Wednesday, September 10, 2008

counter strike source and tf2 animated spray guide

(this guide shows you how to make animated sprays for counter strike source. team fortress 2. and almost all source engine games)

Expressing your individuality in counter strike source and other source engine games can be hard especially if you’re a noob While running and gunning your way through fps games like Counter-Strike: Source or Team Fortress 2 it’s not hard to get lost in the crowd. But leaving your mark on the css or tf2 server is easy. moving Animated sprays are a great way for you to tell your enemy that, not only have they been owned and pwned, but that you're the one that shot them Custom moving animated sprays only for the most elite pubbers in the days of Counter-Strike 1.6, but now that the Source engine is here that has all changed. So here is a quick and easy way to make your own moving animated spray and let the lolcats run wild

What You Will Need

Adobe Photoshop. or another image editor like gimp.
but this guide is primarily for Adobe PhotoShop.

a source game like css or tf2 or any source game for the spray to work

and VTFEdit << you need to download this. don't worry its free

Step 1: Clean up your picture of choice

The hardest part of making your own animated spray is deciding what picture or pictures to use. The choice is harder then you think, as the end result represents both your own unique style, and your declaration of manliness whenever you choose to use it. The choice can either be easy or very very hard.

Make sure that the background contents are transparent otherwise when you load up your spray online there will be a big ugly white background

For the ease of simplicity, we've used a lolcat for our sample spray. The images are popular on the Internet, and sometimes very funny. Once you’ve chosen your picture, you'll want to place it on a transparent background using Photoshop. Open the original image, then press ctrl+a to select the entire image, press ctrl+c to copy it, and create a new canvas by pressing ctrl+n. The new canvas will already be the exact same size as the image on your clipboard, so you can simply paste it by pressing ctrl+v. It's a good idea to make a backup save of your image now. If you mess anything up, you'll be able to revert your changes much more easily if you have a backup.
Cut out the area of the picture that you want to be transparent by selecting it with the lasso tool, then pressing delete. Don’t worry about getting rid of everything at once, just remove unwanted background one chunk at a time. For bits of the image that are the same color, you can use the magic wand tool. This lets you select adjoining pixels that are the same color quickly and easily. When you've clipped out all the of the background that you want to, for each of the images you'll use in your spray, re size the image to 128 pixels wide using the Image Size panel (ctrl+alt+i), and move on to the next step.

Step 2: Create the backbone of your custom spray

Put your files side by side and make sure that they’re what you want other players to see. For me, this is right on the money.

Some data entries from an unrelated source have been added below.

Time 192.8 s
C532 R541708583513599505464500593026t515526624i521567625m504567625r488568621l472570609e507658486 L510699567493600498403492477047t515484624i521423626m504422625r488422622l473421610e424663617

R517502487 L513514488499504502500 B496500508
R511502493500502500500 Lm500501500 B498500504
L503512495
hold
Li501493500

Once you’ve got your picture or pictures clipped, open them up side-by-side in Photoshop. This is a good time to input any text that you would like in your animated spray. With the separate frames next to each other it’ll be easy to see exactly what your finished product will look like in-game. The one thing you can't do is create too many frames--due to the Source engine's 120KB spray file size limit, you more then likely will not be able to create more than five frames. Make sure everything looks the way you like it to and save the finished 128x128 images in one directory with names that alphabetize into the proper order for the frames

1 image.jpg, 2 image.jpg, etc.

Step 3 conversion

VTFEdit's import process asks you all sorts of scary questions. Fortunately, you can just skip over them by pressing OK.

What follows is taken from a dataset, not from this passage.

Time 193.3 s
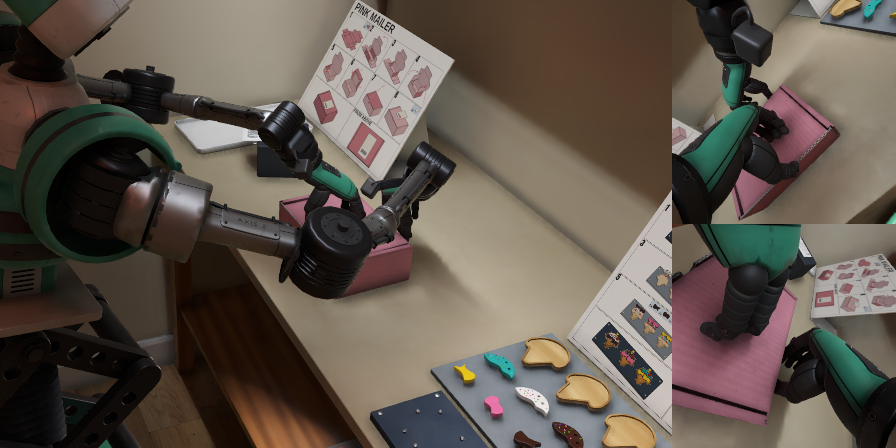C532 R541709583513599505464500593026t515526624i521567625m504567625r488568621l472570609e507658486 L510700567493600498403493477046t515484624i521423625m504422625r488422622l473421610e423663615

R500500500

Now that all of your images are properly sized, you're almost ready to create the spray. Open up VTFEdit, and go to File -> Import. Control-click each of the images you want to use, and click OK. Select the default options on the Import screen, and wait while your images are converted. To get an insanely high-speed preview of your spray, you can go to the Image tab and press Play. If everything looks right, you can go to the Info tab and make sure that the overall size of the spray is less than 120KB. Then save the file in c:/Program Files/Steam/steamapps//team fortress 2/tf/materials/VGUI/logos for Team Fortress 2, or your c:/Program Files/Steam/steamapps//counter-strike source/cstrike/materials/VGUI/logos folder. Once you've saved the file, go to the Tools menu and click Create VMT file, then save the resulting file to the same folder.

step 4 all done

all done you should be proud of yourself

Now, your files should be in order, and you can open up css or tf2 or other source games and enjoy your spray you made all by yourself. From the game's main menu, go to the options menu, and select the Multiplayer tab. Your new spray should be available in the drop-down list, for you to select it. Before you go to your favorite pub server, you will want to test your spray in a private place, so create a server and make sure it works properly there. If you make adjustments to the spray, you'll need to disconnect and reconnect to the server in order to see any changes. Once you are happy with the way the spray is working, open up your game and get killing and spraying

DO NOT WANT animated spray? (LOLCAT talk)

don't worry Stop yourself after you’ve cut out your picture and save it as a targa (.tga) Size doesn’t matter, so just place it somewhere that it’ll be found easily and import it from Counter-Strike: Source or Team Fortress 2’s or any source games. in game menu.